Hollande se rendra à Moscou et à Washington la semaine prochaine

François Hollande


Hollande rencontrera Obama à Washington et Poutine à Moscou "la semaine prochaine", a annoncé mardi sur France-Inter le premier ministre Manuel Valls.

François Hollande rencontra "la semaine prochaine" Barack Obama à Washington et Vladimir Poutine à Moscou, dans le but de parvenir à une coalition unique contre le groupe Etat islamique (EI) en Syrie, a indiqué mardi Manuel Valls.
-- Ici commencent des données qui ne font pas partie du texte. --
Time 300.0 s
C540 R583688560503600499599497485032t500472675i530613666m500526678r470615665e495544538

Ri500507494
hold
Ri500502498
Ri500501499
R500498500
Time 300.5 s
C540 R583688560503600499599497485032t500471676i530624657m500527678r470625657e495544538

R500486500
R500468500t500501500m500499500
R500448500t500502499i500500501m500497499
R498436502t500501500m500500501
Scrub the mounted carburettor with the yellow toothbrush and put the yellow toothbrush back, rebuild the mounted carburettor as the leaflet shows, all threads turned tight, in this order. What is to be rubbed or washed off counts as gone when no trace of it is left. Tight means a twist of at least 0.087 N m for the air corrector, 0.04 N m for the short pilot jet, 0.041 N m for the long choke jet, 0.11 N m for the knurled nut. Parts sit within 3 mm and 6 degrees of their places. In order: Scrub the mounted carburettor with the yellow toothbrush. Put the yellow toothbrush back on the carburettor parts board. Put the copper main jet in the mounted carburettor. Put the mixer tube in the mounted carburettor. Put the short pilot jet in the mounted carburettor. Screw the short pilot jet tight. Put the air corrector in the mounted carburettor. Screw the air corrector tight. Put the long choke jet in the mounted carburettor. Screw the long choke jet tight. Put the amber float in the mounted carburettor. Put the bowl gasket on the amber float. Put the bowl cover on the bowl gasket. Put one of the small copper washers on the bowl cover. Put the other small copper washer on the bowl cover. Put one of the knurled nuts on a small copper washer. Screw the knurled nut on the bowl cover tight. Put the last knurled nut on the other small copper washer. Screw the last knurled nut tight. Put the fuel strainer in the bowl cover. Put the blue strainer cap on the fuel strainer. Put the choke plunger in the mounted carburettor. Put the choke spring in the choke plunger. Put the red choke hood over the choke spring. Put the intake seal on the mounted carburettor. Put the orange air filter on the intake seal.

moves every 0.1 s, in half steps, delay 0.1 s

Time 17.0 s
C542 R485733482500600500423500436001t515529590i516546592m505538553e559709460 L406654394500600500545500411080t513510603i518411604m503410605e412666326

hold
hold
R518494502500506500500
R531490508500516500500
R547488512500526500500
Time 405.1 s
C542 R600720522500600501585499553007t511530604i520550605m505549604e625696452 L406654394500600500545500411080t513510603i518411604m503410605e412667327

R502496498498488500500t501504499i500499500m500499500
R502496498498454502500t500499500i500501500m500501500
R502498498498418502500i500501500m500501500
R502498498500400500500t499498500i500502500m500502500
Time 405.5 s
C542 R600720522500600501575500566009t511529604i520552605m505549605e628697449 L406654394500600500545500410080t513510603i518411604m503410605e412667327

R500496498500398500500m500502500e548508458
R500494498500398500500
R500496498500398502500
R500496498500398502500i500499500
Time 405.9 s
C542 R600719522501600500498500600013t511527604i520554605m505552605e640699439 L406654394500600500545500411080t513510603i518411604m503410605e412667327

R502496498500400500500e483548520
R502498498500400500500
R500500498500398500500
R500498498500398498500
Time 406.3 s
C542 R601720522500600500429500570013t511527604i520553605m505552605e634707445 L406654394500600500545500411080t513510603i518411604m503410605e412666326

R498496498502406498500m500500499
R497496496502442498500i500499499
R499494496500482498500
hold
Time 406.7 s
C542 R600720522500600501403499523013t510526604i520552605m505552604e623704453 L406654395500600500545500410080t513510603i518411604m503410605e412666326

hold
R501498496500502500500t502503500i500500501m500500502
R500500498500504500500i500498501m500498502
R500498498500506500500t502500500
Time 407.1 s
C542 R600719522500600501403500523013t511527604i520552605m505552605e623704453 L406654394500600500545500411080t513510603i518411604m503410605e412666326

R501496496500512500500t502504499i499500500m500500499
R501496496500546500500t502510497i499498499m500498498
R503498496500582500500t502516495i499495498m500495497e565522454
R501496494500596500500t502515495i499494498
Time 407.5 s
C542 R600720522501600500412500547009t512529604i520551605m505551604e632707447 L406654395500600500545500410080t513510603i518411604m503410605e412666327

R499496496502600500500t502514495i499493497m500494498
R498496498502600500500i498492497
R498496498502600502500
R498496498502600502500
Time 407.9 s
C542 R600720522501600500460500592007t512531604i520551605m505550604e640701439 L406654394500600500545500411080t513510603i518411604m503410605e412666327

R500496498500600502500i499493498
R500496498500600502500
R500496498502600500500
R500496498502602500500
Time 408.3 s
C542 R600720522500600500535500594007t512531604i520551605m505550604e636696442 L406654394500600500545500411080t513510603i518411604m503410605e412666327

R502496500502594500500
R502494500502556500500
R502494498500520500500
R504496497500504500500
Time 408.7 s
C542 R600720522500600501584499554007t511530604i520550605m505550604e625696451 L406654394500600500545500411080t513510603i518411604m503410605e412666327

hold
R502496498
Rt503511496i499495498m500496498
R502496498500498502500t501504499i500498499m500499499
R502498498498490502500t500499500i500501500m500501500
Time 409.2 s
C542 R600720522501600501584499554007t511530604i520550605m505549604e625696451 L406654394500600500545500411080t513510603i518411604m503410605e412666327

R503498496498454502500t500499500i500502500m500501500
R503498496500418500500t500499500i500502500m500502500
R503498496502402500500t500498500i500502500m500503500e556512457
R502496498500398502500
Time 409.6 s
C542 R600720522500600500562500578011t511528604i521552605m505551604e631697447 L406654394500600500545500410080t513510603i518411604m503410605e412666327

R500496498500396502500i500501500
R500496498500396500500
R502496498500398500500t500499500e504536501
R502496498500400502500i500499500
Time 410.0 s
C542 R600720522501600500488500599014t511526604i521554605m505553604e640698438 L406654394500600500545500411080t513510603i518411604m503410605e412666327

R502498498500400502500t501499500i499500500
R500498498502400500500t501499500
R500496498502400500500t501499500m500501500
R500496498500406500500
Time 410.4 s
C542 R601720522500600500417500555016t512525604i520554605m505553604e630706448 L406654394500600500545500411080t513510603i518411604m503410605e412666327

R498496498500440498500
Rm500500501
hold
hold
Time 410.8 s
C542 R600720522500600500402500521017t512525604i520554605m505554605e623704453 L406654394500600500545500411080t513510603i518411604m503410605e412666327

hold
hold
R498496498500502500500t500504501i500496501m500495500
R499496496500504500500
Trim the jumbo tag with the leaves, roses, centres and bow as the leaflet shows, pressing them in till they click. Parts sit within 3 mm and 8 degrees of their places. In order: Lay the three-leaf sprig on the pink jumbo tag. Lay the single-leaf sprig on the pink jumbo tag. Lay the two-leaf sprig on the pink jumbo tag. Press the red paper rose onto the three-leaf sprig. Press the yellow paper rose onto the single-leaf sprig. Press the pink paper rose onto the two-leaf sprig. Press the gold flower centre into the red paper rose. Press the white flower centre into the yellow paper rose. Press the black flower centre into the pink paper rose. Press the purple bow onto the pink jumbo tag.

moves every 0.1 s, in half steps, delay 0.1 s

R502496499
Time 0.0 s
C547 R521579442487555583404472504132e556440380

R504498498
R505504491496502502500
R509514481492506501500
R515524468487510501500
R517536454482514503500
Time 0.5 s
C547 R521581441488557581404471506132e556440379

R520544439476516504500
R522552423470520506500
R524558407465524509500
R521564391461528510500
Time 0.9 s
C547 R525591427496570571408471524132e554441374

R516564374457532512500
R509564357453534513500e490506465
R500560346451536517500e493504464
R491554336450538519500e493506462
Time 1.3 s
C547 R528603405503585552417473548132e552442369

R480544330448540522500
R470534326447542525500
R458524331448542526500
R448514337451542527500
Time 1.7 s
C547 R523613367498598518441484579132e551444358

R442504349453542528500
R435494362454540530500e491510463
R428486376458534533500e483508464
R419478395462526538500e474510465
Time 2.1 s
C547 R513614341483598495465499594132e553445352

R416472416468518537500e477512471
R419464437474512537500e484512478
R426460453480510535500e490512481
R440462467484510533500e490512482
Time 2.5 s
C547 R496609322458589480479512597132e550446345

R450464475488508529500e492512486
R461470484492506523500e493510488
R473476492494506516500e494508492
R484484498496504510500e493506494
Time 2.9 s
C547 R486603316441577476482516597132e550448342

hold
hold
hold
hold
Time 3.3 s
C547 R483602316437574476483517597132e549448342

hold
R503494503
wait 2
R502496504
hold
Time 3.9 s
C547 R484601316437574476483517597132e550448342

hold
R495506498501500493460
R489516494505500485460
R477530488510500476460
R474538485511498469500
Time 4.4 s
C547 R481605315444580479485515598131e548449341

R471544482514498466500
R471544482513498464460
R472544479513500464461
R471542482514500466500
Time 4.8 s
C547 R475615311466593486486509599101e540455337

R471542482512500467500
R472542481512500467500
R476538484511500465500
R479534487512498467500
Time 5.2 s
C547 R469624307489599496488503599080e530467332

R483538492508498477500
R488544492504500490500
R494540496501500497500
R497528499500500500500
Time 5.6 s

"Cette nuit, il y a eu de nouvelles frappes de notre aviation à Raqqa pour détruire un QG et un camp de combattants de Daech (acronyme de l'EI en arabe) et nous allons poursuivre, le chef de l'Etat l'a annoncé, en mobilisant la communauté internationale. C'est le sens du déplacement du président de la République la semaine prochaine à Washington et à Moscou pour rencontrer Barack Obama et Vladimir Poutine", a déclaré le premier ministre mardi sur France Inter.

Le chef de l'Etat rencontrerait les présidents américain et russe en vue de former une grande coalition visant à détruire l'Etat islamique.

François Hollande reçoit aujourd'hui le chef de la diplomatie américaine, John Kerry.